The only thing I can do, and the only advice I can give you, too, if you’ve experience this is … to take one day at a time. That’s how I’ve survived this injury  … oneday  … at a time.

I plan to return to running slowly and gradually. Wish me luck.


“Success is not final. Failure is not fatal; it is the courage to continue that counts.”

Winston Churchill


Make no mistake — whatever comes my way, I will get up, dust myself off, and try again.

“Aging is inevitable, but growing old is a choice. Lace up your shoes, and let’s go!”

“Frankenfoot” and Halloween carbo-loading

I went to the podiatrist today.

The diagnosis: No visible stress fracture based on X-rays, but the doc still “gave me the boot.”

Meet “Frankenfoot,” my new friend!

“Frankenfoot” and I will be spending the next week together. That’s how long the doc wants me to wear Frankenfoot (a foot splint) to help my recovery. That’s my bad news.

The good news: I’ve been doing everything right to heal my foot (at least, according to the doc). It’s simply taking its time, and he still thinks it’s metatarsal joint inflammation. I can continue to walk (using Frankenfoot), and pool run, swim and stationary bicycle.


As if not being able to run it wasn’t scary enough — BOO!!

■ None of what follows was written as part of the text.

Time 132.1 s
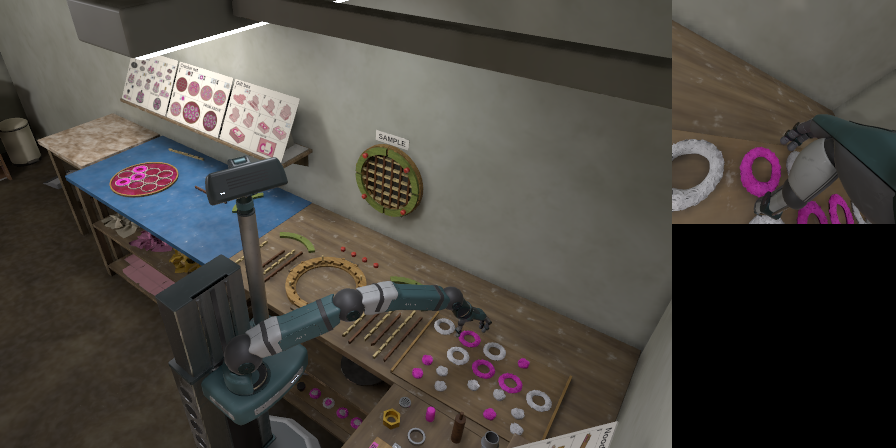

It’s Halloween!! Have you ever eaten too much candy (or anything else?!) and ended feeling like this?!

I have.

When I was a kid, my parents didn’t limit how much sweets we could eat on Halloween night and I can remember some of stomach aches that were doozies.

Halloween is still one of my favorite ways to “carbo-loading.” I love chocolate but try not to keep too much around the house — it’s too much temptation, especially when I work at my computer on days like today. And now that I’m older and wiser, I also believe in moderation.

Some runners work out so they can enjoy certain kinds of foods guilt-free. I’m definitely one of them — a run-to-eat, kind of runner. I don’t think I’m alone.

On the dailymile.com, for example, the site has a statistic where it shows you how many donuts you’ve burned in the course of workouts. In my case I wish it could change it to “number of “Reese Peanut Butter Cups burned.” Those are my favorite treats at Halloween.

What’s your favorite candy or Halloween treat?

Have you burned off a few Reese cups yourself today?

I’m off with “Frankenfoot” and my dog, Brownie, to limp out a few calories right now … I gotta get ready for tonight and those trick-or-treaters.

Happy Halloween!!

Some musical fun in honor of “Frankenfoot” … “When you get to my door … tell them, ‘Boris sent you!’ ”


“Aging is inevitable, but growing old is a choice. Lace up your shoes, and let’s go!”

Brownie Points Today: 2: Mileage for 2012: 1,159.